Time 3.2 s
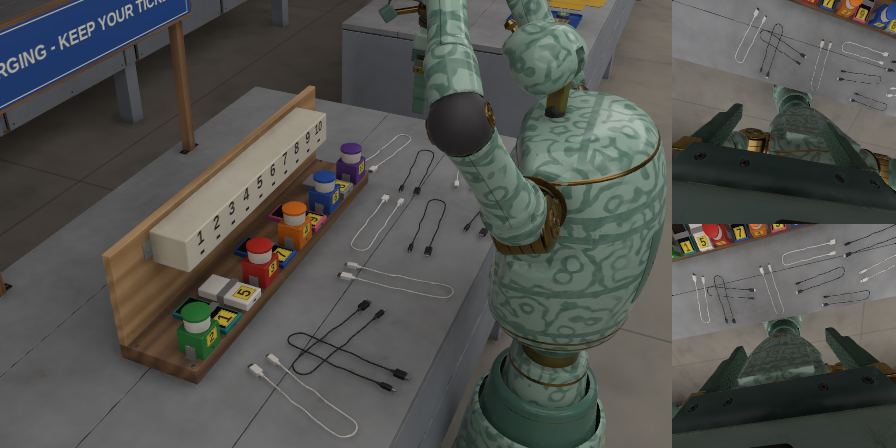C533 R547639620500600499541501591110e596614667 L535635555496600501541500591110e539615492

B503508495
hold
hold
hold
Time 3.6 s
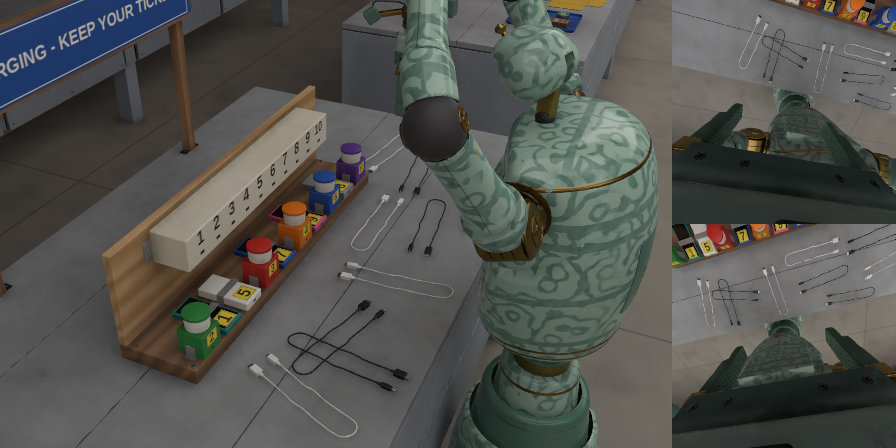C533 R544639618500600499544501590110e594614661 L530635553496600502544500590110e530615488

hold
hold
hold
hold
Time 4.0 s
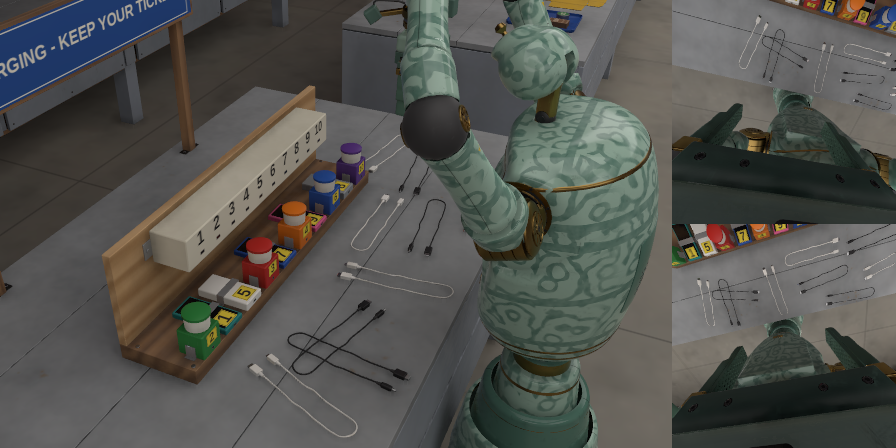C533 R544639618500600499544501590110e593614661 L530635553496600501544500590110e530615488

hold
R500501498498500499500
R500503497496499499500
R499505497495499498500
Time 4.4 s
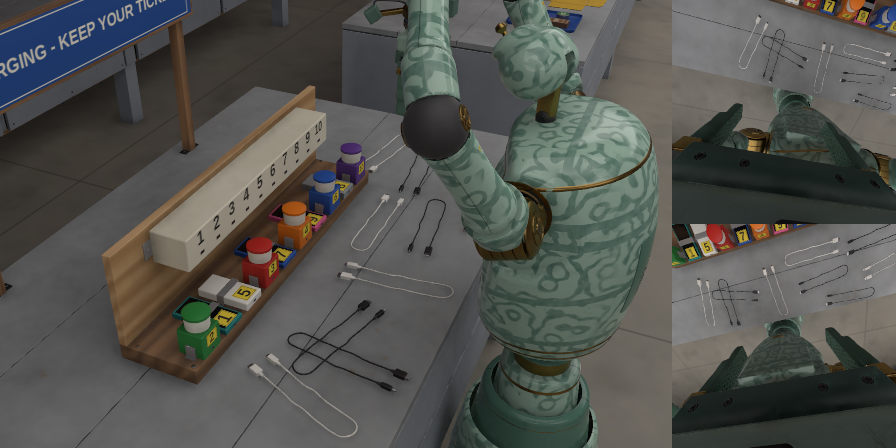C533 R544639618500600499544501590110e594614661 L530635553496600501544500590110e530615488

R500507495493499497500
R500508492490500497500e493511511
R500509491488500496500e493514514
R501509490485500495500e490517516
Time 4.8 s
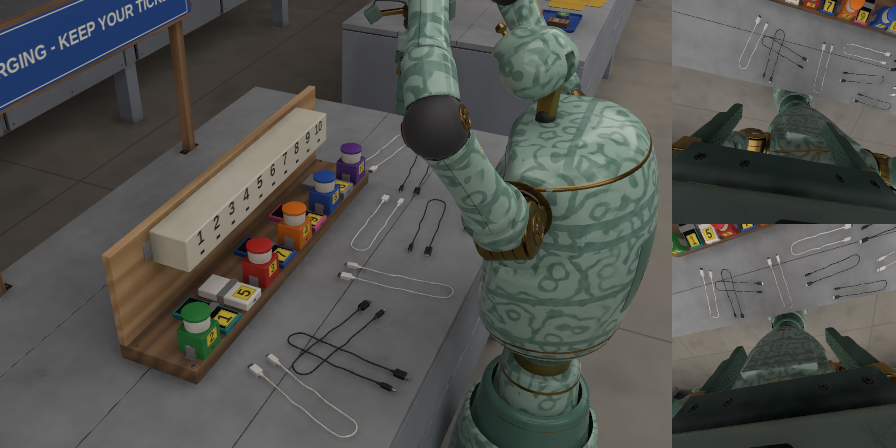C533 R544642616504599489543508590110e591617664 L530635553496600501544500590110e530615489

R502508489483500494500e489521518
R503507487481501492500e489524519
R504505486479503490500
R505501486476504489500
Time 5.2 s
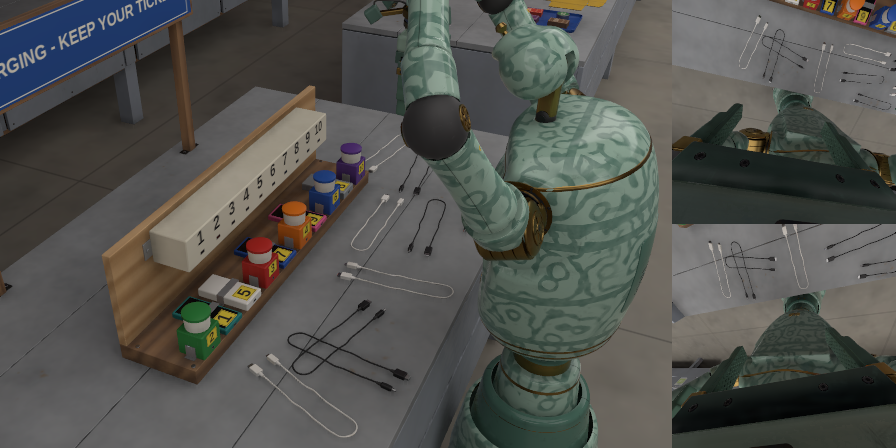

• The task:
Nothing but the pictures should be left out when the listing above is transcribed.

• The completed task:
Time 3.2 s
C533 R547639620500600499541501591110e596614667 L535635555496600501541500591110e539615492

B503508495
hold
hold
hold
Time 3.6 s
C533 R544639618500600499544501590110e594614661 L530635553496600502544500590110e530615488

hold
hold
hold
hold
Time 4.0 s
C533 R544639618500600499544501590110e593614661 L530635553496600501544500590110e530615488

hold
R500501498498500499500
R500503497496499499500
R499505497495499498500
Time 4.4 s
C533 R544639618500600499544501590110e594614661 L530635553496600501544500590110e530615488

R500507495493499497500
R500508492490500497500e493511511
R500509491488500496500e493514514
R501509490485500495500e490517516
Time 4.8 s
C533 R544642616504599489543508590110e591617664 L530635553496600501544500590110e530615489

R502508489483500494500e489521518
R503507487481501492500e489524519
R504505486479503490500
R505501486476504489500
Time 5.2 s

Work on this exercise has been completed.